Outsourcing the hard trade-offs necessary for deficit reduction is one thing; mustering the political will to enact them is another. The megabill drama showed that the issue is hard to crack for even the most powerful lobbies, said Andrew Moylan of Arnold Ventures, a think tank endowed by billionaire investor John Arnold that advocated an array of policies to help close the fiscal gaps in the GOP’s megabill.

“I think that it’s going to be difficult for any actor, whether it’s a Wall Street person or a policy organization or grassroots group or whatever, to have an impact on this debate that helps us reduce deficits unless constituents are feeling pain that they feel like Congress needs to help address.”

Some in the House GOP are hoping that they’ll have a chance to enact additional spending cuts in further party-line bills this year as well as through the appropriations process. Many conservatives said they were reassured by 11th-hour conversations they had with White House budget chief Russ Vought before the final vote.

“You’re going to see a lot of fiscal restraint to add to this growth picture,” said Rep. Andy Barr (R-Ky.), a House Financial Services Committee member. “So growth, fiscal restraint — that will ultimately send the virtuous signal to the bond market.”

Barr said he also supports updating leverage requirements for banks to encourage them to purchase more Treasuries, which could help bring yields down.

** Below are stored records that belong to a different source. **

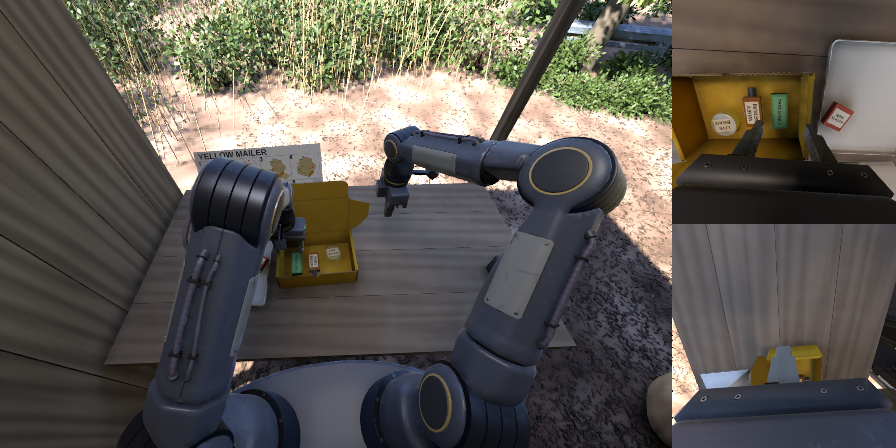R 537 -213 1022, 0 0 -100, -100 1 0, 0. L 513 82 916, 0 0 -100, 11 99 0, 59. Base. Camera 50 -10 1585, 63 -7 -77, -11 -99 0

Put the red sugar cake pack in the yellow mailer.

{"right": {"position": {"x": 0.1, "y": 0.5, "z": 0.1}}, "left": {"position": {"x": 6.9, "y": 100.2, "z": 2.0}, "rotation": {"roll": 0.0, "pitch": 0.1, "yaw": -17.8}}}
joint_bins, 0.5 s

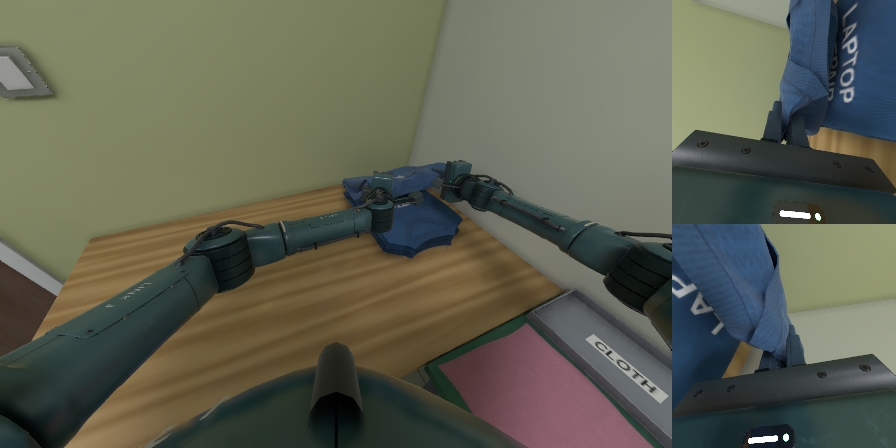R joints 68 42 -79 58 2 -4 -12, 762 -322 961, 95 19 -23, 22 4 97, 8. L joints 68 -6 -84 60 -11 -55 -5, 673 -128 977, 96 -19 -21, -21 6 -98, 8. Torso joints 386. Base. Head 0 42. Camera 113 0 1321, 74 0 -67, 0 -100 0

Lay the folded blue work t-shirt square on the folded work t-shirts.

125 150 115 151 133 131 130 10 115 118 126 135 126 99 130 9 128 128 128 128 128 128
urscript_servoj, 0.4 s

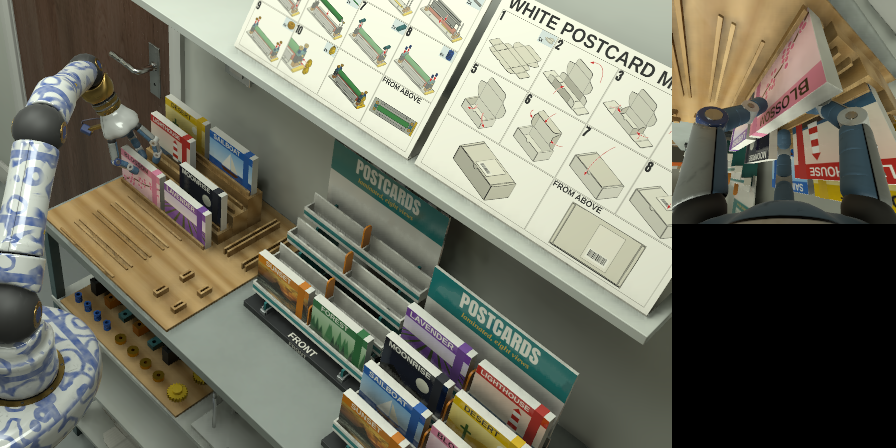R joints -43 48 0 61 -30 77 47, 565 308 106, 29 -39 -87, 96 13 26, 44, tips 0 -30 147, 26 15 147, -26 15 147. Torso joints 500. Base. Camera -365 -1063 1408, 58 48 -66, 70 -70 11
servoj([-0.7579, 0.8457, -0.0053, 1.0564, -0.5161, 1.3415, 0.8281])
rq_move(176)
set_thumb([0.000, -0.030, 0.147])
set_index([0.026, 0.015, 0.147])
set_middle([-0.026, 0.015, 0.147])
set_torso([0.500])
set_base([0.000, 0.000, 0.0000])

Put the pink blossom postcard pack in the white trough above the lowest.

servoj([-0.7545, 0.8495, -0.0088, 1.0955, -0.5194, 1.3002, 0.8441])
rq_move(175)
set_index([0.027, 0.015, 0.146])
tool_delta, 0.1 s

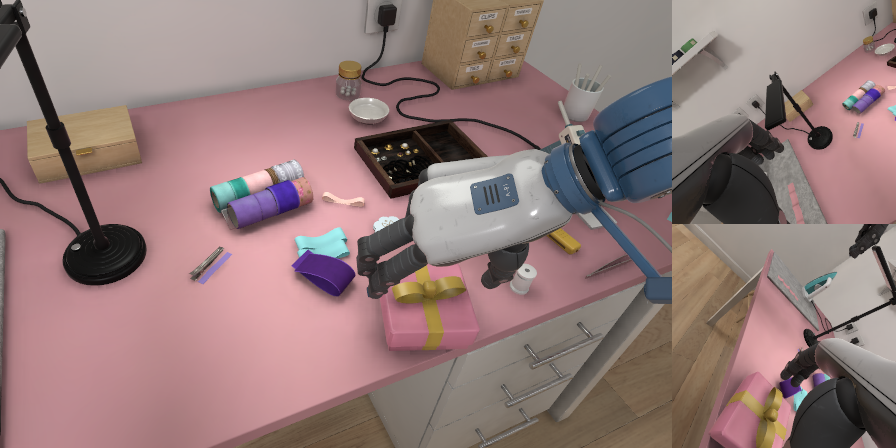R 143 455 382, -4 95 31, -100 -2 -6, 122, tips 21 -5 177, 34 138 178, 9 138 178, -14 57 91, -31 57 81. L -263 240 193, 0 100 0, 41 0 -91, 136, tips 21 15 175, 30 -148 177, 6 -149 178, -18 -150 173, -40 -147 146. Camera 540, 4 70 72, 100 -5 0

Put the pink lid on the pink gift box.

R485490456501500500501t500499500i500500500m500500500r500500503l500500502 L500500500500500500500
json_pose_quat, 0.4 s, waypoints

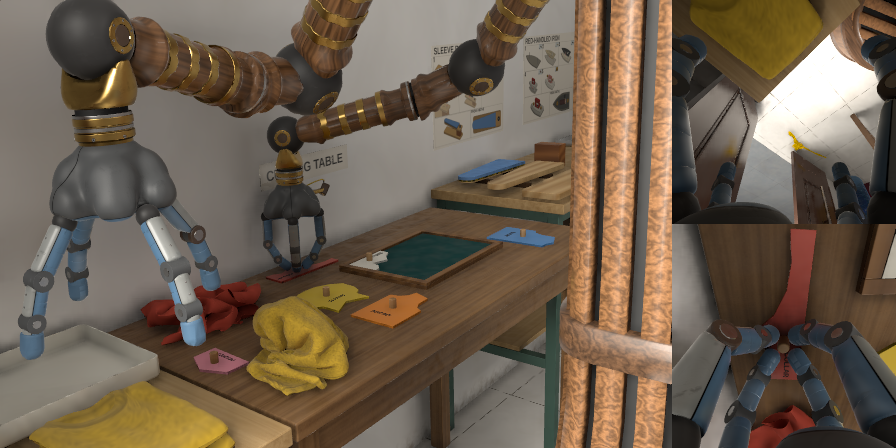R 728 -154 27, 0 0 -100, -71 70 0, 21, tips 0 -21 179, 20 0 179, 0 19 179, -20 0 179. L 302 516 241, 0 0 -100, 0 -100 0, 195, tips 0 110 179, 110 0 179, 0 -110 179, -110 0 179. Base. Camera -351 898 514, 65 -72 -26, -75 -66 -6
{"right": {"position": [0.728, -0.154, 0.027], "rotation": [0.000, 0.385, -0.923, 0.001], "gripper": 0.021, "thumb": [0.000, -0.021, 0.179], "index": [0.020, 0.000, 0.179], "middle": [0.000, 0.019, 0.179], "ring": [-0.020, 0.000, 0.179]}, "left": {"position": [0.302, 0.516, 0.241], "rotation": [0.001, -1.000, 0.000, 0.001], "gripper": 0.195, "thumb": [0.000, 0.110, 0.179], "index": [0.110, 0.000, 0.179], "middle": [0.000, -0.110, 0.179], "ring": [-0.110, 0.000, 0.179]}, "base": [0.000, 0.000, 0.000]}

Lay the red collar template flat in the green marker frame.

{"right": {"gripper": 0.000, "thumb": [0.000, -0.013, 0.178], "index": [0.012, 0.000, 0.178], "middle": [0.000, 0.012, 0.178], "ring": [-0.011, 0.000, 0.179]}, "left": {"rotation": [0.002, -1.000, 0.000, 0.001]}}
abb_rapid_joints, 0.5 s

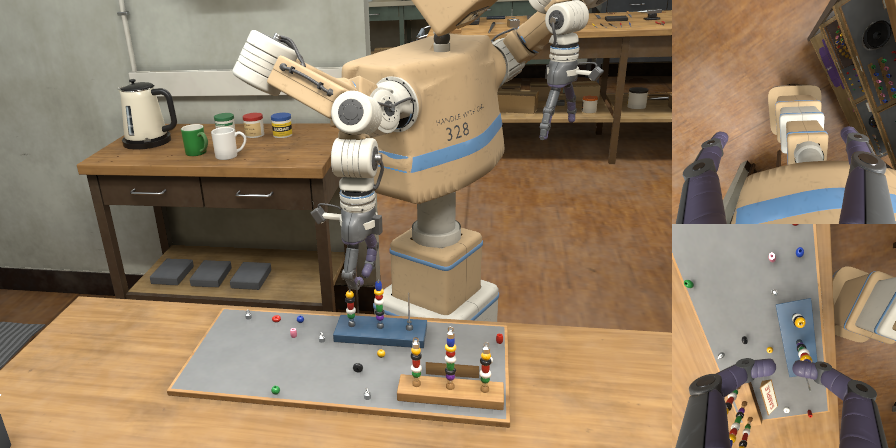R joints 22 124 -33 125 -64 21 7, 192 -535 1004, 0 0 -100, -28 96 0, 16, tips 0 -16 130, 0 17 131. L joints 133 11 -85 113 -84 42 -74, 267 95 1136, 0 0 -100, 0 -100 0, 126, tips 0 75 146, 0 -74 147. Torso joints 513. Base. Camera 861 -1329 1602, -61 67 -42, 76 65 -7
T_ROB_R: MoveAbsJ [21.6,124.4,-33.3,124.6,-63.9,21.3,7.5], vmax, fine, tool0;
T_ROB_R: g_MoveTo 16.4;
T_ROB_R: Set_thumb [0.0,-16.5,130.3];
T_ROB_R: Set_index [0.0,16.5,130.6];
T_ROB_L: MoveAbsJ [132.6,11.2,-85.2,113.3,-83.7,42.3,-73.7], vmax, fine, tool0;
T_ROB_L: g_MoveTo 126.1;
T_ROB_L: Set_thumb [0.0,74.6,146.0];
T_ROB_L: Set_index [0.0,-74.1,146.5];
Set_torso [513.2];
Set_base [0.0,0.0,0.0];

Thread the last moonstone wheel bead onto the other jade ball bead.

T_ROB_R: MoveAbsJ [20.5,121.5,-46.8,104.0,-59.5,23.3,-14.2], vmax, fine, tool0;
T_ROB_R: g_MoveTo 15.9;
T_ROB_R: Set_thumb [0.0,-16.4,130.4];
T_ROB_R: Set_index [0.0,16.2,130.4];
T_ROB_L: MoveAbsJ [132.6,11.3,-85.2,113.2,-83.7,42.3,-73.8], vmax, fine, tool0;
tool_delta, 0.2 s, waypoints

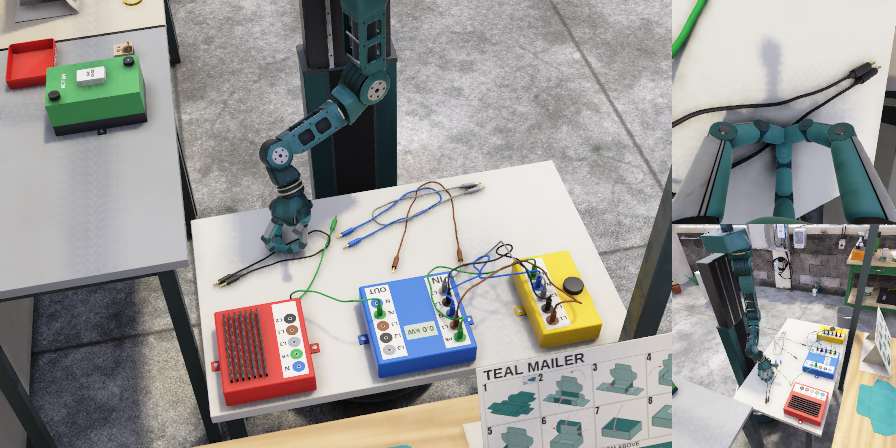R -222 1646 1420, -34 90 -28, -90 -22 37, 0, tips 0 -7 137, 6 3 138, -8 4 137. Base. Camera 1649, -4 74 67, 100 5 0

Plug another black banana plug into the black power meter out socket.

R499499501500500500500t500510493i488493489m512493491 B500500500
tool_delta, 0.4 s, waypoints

As for Democrats, Rep. Ro Khanna of California laid out a progressive debt reduction plan in June that would cut the deficit by $12 trillion through reforms to defense contracting, a crackdown on “corporate profiteering” in Medicare and tax hikes for billionaires and companies.

In an interview Monday, Khanna predicted that serious deficit reduction would most likely occur under a Democratic trifecta rather than as part of a bipartisan effort.

Republicans, Khanna said, “have to be willing to raise taxes on the wealthy. That’s a philosophical difference. The math just doesn’t work without raising taxes on the wealthy.”